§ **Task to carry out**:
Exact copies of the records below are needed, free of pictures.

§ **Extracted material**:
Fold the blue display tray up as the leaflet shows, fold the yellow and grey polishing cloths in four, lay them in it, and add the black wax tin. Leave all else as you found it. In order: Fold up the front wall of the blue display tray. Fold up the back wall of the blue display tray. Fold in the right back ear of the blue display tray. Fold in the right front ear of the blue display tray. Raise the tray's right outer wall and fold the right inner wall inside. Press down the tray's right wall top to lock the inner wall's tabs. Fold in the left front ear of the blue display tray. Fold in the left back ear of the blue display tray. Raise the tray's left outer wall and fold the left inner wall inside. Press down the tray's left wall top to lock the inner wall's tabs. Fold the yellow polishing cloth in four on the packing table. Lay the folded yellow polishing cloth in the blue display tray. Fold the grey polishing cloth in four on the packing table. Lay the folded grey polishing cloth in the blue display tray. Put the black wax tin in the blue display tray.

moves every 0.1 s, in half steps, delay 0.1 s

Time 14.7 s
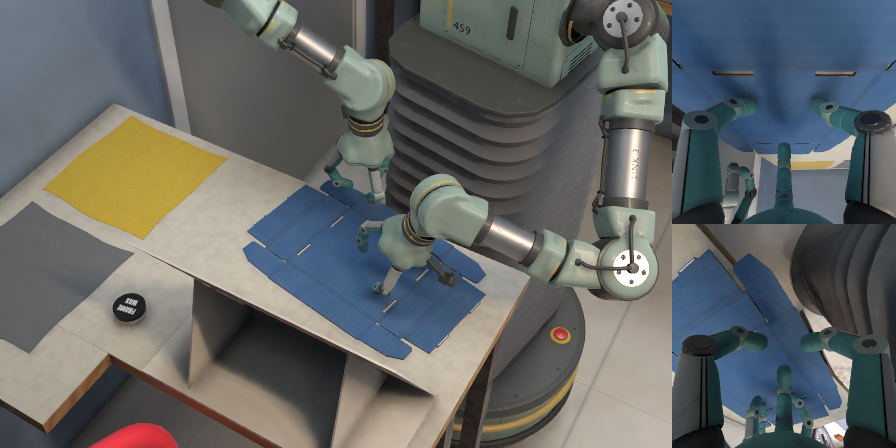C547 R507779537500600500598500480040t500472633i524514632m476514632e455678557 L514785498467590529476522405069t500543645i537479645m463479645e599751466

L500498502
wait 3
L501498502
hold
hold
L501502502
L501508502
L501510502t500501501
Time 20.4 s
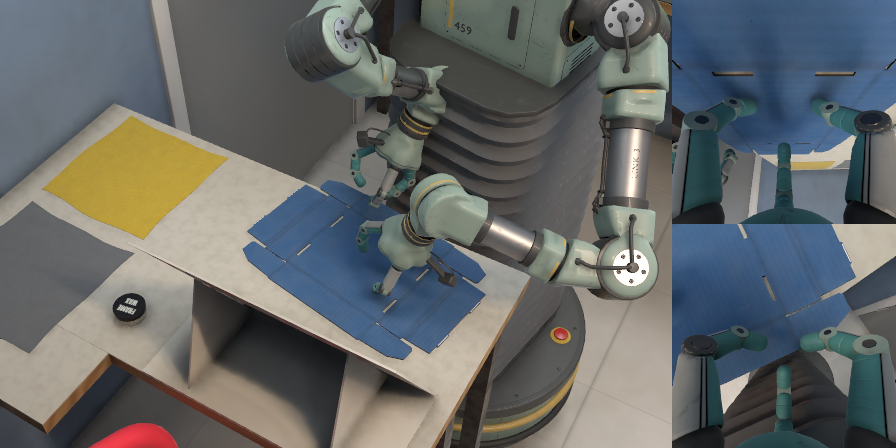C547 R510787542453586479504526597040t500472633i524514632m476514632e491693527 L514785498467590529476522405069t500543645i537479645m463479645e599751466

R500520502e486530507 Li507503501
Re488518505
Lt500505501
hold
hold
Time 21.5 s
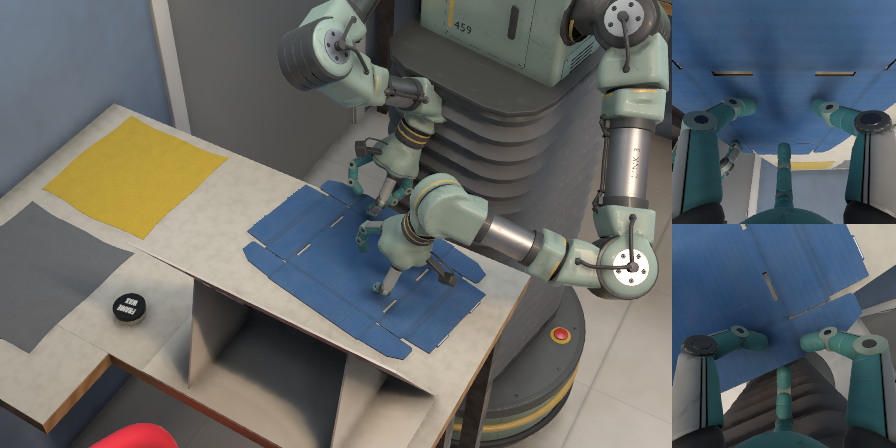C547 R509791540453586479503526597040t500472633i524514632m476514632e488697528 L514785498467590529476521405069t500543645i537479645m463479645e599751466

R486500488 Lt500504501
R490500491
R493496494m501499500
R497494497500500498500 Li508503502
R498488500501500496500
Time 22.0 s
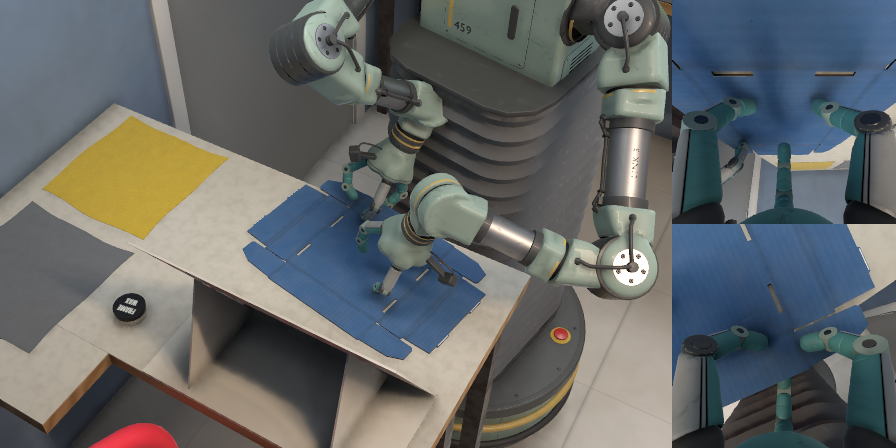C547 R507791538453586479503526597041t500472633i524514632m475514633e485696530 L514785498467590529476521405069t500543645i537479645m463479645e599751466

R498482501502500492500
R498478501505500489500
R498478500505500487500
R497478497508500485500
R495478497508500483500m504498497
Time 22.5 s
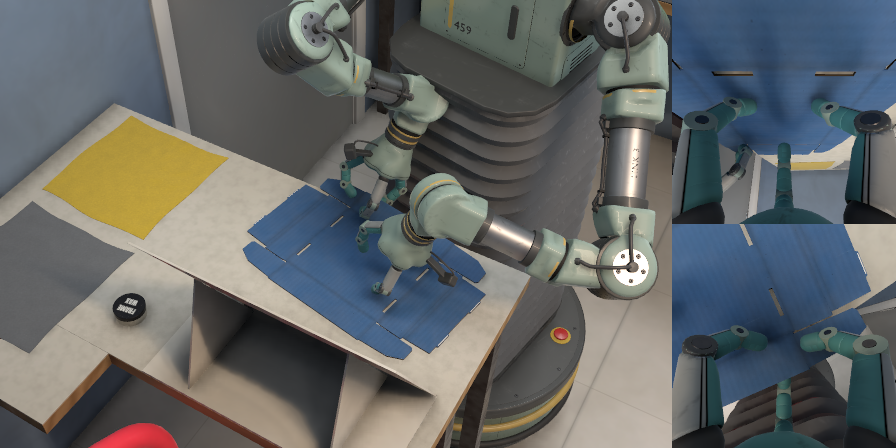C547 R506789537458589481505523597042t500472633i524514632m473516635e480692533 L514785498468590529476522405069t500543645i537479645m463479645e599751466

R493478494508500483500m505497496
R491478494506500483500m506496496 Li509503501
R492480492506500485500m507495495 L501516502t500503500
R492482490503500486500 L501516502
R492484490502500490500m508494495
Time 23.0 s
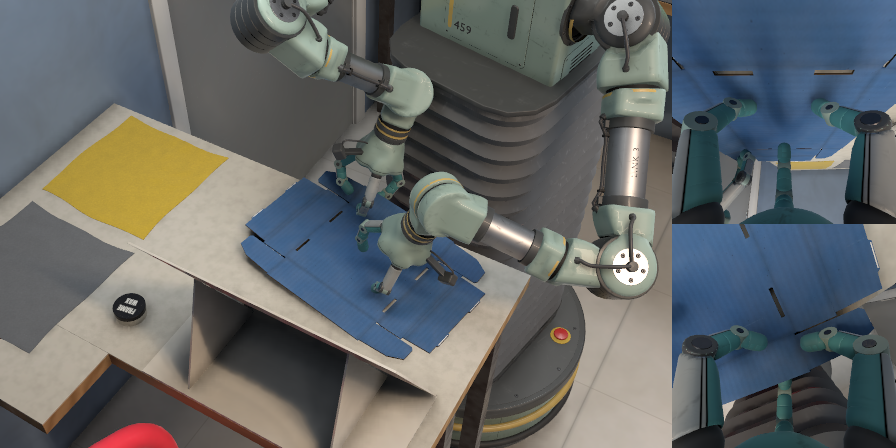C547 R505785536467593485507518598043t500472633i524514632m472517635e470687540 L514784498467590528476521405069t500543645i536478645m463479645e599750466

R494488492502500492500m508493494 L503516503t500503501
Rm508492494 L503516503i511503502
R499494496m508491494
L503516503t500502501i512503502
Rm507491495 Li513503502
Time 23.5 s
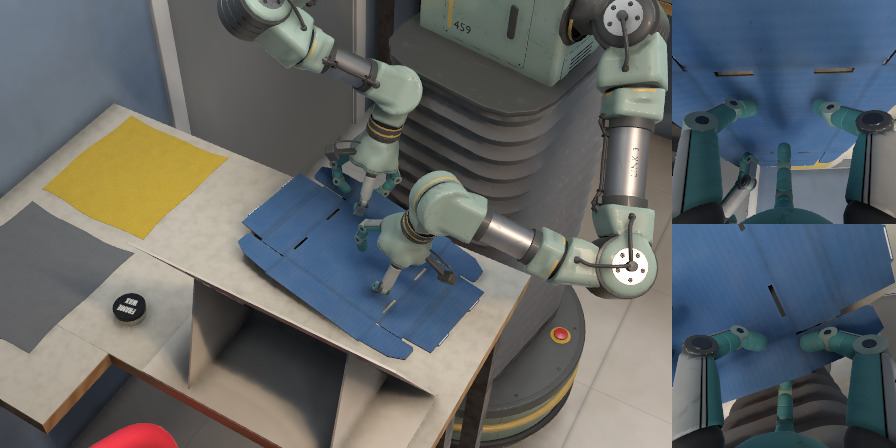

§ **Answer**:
Fold the blue display tray up as the leaflet shows, fold the yellow and grey polishing cloths in four, lay them in it, and add the black wax tin. Leave all else as you found it. In order: Fold up the front wall of the blue display tray. Fold up the back wall of the blue display tray. Fold in the right back ear of the blue display tray. Fold in the right front ear of the blue display tray. Raise the tray's right outer wall and fold the right inner wall inside. Press down the tray's right wall top to lock the inner wall's tabs. Fold in the left front ear of the blue display tray. Fold in the left back ear of the blue display tray. Raise the tray's left outer wall and fold the left inner wall inside. Press down the tray's left wall top to lock the inner wall's tabs. Fold the yellow polishing cloth in four on the packing table. Lay the folded yellow polishing cloth in the blue display tray. Fold the grey polishing cloth in four on the packing table. Lay the folded grey polishing cloth in the blue display tray. Put the black wax tin in the blue display tray.

moves every 0.1 s, in half steps, delay 0.1 s

Time 14.7 s
C547 R507779537500600500598500480040t500472633i524514632m476514632e455678557 L514785498467590529476522405069t500543645i537479645m463479645e599751466

L500498502
wait 3
L501498502
hold
hold
L501502502
L501508502
L501510502t500501501
Time 20.4 s
C547 R510787542453586479504526597040t500472633i524514632m476514632e491693527 L514785498467590529476522405069t500543645i537479645m463479645e599751466

R500520502e486530507 Li507503501
Re488518505
Lt500505501
hold
hold
Time 21.5 s
C547 R509791540453586479503526597040t500472633i524514632m476514632e488697528 L514785498467590529476521405069t500543645i537479645m463479645e599751466

R486500488 Lt500504501
R490500491
R493496494m501499500
R497494497500500498500 Li508503502
R498488500501500496500
Time 22.0 s
C547 R507791538453586479503526597041t500472633i524514632m475514633e485696530 L514785498467590529476521405069t500543645i537479645m463479645e599751466

R498482501502500492500
R498478501505500489500
R498478500505500487500
R497478497508500485500
R495478497508500483500m504498497
Time 22.5 s
C547 R506789537458589481505523597042t500472633i524514632m473516635e480692533 L514785498468590529476522405069t500543645i537479645m463479645e599751466

R493478494508500483500m505497496
R491478494506500483500m506496496 Li509503501
R492480492506500485500m507495495 L501516502t500503500
R492482490503500486500 L501516502
R492484490502500490500m508494495
Time 23.0 s
C547 R505785536467593485507518598043t500472633i524514632m472517635e470687540 L514784498467590528476521405069t500543645i536478645m463479645e599750466

R494488492502500492500m508493494 L503516503t500503501
Rm508492494 L503516503i511503502
R499494496m508491494
L503516503t500502501i512503502
Rm507491495 Li513503502
Time 23.5 s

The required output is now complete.